Collared Sparrowhawk Accipiter cirrocephalus
Category A; Uncommon widespread resident.
|Threat status||Brisbane status|
|IUCN Least Concern||eBird records 574|
|National Not listed||Atlas squares 105|
|Queensland Not listed||Reporting rate 1%|
The Collared Sparrowhawk is a small-medium sized Accipiter hawk with a grey and rufous body and yellow legs. Birds can be found all over Brisbane, but are typically not resident at any particular sites and may occur anywhere there is suitable prey to be found.
The less common of the brown Accipiter species in Brisbane, Collared Sparrowhawks can be found across the region everywhere except the north west forests and Moreton Island (where the species has never been recorded), but never reach high abundance at any given site, although birds may hang around for extended stretches of time where there are favourable conditions for them. Very similar in appearance to its relative the Brown Goshawk, this species differs in having a typically squarer tail (sometimes notched), thinner legs and a long middle toe (Menkhorst et al. 2017; Marchant & Higgins 1993). Good views are generally needed to separate these two species definitively. It is almost exclusively found alone, with only a few records of pairs and only one of a trio (Reid 2012).
Collared Sparrowhawks are present in Brisbane all year round, with no clear trends in their abundance or distribution, and while juvenile birds are regularly sighted, the species has never been recorded breeding in Brisbane so it is unclear whether the species is cryptic in its nesting habits (quite likely) or whether birds breed outside of the region and move into the city to feed where food is available (also possible).
Distribution and Habitat
Collared Sparrowhawks are found all across Brisbane, particularly in the lowland regions east of the city, although the species has been recorded as far west as Lake Manchester. In Brisbane it is mostly a lowland species, almost always occurring at elevations below 50m, although the odd bird has been seen over 400m at Mt Glorious (Graham 2018). There is no evident seasonal variation in their elevation or geographic distribution within the LGA; most likely birds move according to the availability of prey rather than with climatic or other conditions. They are typically found in dry woodland, wetland, estuarine and non-remnant habitats, with only a handful of records from rainforests and built-up areas. Habitat outside of Brisbane is similar, although with preference for lightly wooded regions, avoiding open plains (Marchant & Higgins 1993), so it is perhaps a little surprising that birds turn up in wetlands and estuaries in Brisbane as often as they do; this may be due to imprecise location reporting or it may be indicative of birds adapting to available habitats.

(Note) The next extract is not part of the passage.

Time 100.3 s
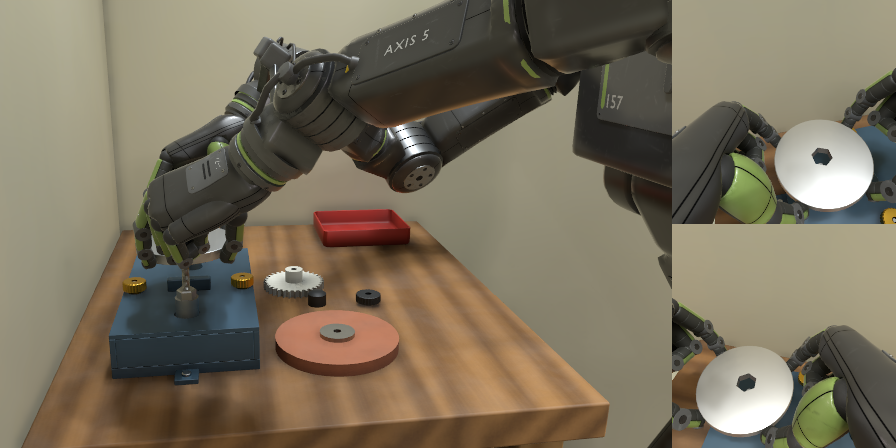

Somewhat surprisingly, this species has never been reported as breeding in Brisbane, and there is no clear reason from this that can be discerned from current data. Birds are present in Brisbane all year-round, including during their breeding season as reported in the literature (spring-summer) (Marchant & Higgins 1993), and there is no clear drop in abundance over this period either. It is likely that the birds are cryptic when nesting and probably breed in the more remote regions of the city, avoiding the more built-up areas to the east where they can often be found, but much more work is needed to confirm this.
The reporting rate for Collared Sparrowhawks in Brisbane has remained quite stable over the Atlas period, with some strong and some weak years but no clear trend. Presumably these variations in abundance (e.g. 2005 and 2007) were due to differences in the abundance of prey but this has not been proven. The species is not of any conservation in the sense that it is common across much of Australia and New Guinea, and Brisbane’s birds do not appear to be declining in population (despite being distinctly uncommon), although there are a couple of threats to the general population, including pesticide use resulting in loss of eggshell integrity and land clearing (Olsen et al. 1993). Fortunately, neither of these threats have significantly impacted the Brisbane or wider Australian populations, and as such the species is considered stable.
- Determine the movements of this species in and around Brisbane
- Ascertain whether birds breed in Brisbane and where
- Find any key locations for the birds
Key Conservation Needs
- Protect birds from further land clearing
- Monitor population for any declines
Contributors to Species Account
Menkhorst P, Rogers DI & Clarke R (2017) The Australian Bird Guide. CSIRO Publishing.
Marchant S & Higgins PJ (1993) Handbook of Australian, New Zealand & Antarctic birds. Oxford University Press.
Reid C (2012) eBird Checklist: http://ebird.org/view/checklist/S16653002.
Graham M (2018) eBird Checklist: http://ebird.org/view/checklist/S44922381.
Olsen P, Fuller P & Marples T (1993) Pesticide-related eggshell thinning in Australian raptors. Emu, 93, 1–11.